Schatkistbankieren
Sinds eind 2013 is het schatkistbankieren voor de gemeente van toepassing. Het heeft een wettelijke basis in de wet Financiering decentrale overheden (Wet FIDO) en betekent dat decentrale overheden hun liquide middelen aanhouden bij ’s Rijks schatkist. Dit moet leiden tot een verminderde externe financieringsbehoefte van het Rijk met als gevolg een lagere staatsschuld en een lagere EMU schuld van de collectieve sector. Voor de aan te houden middelen in ’s Rijks schatkist is een drempel van toepassing die is vastgesteld op 0,75% van het begrotingstotaal met een minimum van € 1.000.000 en een maximum van € 2.500.000. Het schatkistbankieren kan voor de gemeente een negatieve uitwerking hebben op de rendementsverwachting. De hoogte van het negatieve effect is afhankelijk van de afwijking tussen de door het Rijk gehanteerde rentepercentages en de percentages van marktconforme partijen. Uitzettingen (verstrekken van leningen) uit hoofde van de publieke taak blijven mogelijk. Ook het onderling lenen tussen decentrale overheden biedt wellicht mogelijkheden voor een hoger rendement. Voorwaarde hierbij is dat er geen toezichtrelatie mag zijn tussen de betrokken decentrale overheden.
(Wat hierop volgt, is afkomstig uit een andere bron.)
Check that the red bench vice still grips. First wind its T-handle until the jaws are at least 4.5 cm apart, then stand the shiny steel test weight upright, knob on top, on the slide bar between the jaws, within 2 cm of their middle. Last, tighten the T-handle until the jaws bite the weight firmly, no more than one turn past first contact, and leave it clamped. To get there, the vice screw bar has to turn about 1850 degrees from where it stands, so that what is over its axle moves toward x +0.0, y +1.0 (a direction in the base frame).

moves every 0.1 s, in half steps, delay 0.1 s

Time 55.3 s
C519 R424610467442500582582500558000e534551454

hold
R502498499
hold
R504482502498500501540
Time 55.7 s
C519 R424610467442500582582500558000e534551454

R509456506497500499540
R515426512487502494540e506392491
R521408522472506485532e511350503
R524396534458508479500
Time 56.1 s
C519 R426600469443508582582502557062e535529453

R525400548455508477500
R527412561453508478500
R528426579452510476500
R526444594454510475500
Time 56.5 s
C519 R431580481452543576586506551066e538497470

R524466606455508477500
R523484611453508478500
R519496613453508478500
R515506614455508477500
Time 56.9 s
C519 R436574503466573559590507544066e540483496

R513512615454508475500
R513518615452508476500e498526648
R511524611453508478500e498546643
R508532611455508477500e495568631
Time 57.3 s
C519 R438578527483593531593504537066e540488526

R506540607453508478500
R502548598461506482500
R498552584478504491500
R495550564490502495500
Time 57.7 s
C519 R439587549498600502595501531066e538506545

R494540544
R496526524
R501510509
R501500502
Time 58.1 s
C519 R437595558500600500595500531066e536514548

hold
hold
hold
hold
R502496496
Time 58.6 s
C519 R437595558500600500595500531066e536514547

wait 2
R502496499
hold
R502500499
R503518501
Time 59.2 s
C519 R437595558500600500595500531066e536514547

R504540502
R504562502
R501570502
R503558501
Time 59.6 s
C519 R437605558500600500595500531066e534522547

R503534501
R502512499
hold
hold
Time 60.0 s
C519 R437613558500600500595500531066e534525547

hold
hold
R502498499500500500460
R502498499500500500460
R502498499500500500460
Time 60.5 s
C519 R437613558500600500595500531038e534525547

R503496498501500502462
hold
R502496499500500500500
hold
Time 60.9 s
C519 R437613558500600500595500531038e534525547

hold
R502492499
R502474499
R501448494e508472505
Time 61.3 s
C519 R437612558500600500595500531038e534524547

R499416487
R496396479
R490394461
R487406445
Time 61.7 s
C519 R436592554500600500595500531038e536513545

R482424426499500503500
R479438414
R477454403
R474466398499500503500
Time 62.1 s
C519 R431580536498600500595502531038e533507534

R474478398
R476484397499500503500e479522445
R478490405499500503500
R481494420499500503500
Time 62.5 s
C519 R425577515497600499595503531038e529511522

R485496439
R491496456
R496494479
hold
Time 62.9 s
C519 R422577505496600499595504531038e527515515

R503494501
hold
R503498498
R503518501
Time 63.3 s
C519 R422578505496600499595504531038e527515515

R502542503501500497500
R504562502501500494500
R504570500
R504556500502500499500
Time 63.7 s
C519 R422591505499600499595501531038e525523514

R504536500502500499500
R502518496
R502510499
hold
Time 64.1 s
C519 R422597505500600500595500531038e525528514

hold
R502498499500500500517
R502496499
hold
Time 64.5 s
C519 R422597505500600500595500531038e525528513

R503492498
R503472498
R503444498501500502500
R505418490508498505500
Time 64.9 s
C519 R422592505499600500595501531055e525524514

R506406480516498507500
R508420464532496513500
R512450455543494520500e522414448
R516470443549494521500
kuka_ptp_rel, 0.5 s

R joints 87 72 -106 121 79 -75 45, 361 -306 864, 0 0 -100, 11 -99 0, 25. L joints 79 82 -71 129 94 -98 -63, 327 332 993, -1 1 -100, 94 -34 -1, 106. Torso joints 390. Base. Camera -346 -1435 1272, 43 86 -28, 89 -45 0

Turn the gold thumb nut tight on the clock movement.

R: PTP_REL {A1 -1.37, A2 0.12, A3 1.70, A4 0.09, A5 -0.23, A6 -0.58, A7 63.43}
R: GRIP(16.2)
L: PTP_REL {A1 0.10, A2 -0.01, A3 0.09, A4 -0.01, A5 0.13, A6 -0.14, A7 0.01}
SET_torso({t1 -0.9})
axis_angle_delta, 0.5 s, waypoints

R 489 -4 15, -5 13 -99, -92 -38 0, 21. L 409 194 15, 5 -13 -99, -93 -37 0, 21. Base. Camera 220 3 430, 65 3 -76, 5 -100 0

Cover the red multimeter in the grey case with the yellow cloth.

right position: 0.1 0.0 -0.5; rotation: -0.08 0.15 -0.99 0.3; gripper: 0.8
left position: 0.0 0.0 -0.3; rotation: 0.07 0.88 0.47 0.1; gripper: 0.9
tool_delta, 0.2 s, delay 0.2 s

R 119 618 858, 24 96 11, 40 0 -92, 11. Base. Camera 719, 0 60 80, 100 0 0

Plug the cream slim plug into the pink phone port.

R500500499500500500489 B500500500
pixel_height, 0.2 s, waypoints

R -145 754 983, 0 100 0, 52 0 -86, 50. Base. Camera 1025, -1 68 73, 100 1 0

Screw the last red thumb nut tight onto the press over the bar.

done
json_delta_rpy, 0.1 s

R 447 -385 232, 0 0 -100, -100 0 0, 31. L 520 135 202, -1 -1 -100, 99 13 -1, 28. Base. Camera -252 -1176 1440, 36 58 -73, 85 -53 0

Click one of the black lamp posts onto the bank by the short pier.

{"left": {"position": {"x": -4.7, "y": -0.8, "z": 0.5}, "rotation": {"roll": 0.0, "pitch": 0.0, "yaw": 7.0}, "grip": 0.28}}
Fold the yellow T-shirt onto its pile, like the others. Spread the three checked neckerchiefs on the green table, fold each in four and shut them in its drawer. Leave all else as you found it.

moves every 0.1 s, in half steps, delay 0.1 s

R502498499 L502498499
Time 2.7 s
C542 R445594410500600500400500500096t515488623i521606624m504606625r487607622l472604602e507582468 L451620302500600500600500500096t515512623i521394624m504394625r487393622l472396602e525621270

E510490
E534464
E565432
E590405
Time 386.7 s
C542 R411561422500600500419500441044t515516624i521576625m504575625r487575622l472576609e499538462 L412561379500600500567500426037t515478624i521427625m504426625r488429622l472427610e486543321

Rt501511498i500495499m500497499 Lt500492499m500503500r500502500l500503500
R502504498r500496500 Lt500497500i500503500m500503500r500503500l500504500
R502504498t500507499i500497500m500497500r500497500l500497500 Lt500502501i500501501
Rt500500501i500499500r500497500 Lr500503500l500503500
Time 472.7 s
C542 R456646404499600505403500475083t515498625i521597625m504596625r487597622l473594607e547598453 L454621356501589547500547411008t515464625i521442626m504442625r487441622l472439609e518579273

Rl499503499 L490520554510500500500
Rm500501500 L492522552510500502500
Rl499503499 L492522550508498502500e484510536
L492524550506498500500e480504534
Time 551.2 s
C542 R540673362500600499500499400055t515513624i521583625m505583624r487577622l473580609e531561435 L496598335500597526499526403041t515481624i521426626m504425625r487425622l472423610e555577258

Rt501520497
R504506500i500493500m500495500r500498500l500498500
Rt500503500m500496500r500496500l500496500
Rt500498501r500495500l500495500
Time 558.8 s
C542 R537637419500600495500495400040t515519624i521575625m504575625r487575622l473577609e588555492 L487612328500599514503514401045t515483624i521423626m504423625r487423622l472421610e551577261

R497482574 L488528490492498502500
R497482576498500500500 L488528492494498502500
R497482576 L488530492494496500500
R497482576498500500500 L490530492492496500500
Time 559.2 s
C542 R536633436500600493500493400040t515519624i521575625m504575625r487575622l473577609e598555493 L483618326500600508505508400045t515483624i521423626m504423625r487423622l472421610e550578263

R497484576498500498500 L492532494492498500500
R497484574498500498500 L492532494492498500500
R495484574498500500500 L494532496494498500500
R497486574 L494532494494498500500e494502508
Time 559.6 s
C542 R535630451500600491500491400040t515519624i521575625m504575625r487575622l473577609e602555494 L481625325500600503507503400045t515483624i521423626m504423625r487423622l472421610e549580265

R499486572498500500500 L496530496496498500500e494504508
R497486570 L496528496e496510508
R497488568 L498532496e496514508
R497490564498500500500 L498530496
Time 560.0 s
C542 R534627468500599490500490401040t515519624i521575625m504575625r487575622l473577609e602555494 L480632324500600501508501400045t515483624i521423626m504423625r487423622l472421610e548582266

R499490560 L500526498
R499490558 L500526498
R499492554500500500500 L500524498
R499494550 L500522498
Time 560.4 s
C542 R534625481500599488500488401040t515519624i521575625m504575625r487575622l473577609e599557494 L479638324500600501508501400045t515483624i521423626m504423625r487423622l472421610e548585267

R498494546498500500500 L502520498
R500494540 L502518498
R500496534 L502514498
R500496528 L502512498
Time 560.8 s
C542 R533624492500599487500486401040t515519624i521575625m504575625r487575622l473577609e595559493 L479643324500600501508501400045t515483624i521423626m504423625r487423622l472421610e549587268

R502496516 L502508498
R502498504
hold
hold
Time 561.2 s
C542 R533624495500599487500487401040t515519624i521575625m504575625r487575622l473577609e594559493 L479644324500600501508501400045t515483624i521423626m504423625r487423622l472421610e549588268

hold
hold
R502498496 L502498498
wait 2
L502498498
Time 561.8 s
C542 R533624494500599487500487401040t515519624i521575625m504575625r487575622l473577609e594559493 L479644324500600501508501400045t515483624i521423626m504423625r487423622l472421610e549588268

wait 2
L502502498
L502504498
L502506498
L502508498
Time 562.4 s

Wij zijn verplicht om overtollige middelen in de Rijksschatkist aan te houden.
Om niet boeven de grens van 1 miljoen uit te komen wordt ons banksaldo indien dit boven de € 900.000 komt afgeroomd naar de schatkist rekening.
Renteresultaat
Via de onderstaande tabel bieden wij inzicht in de rentelasten en het renteresultaat.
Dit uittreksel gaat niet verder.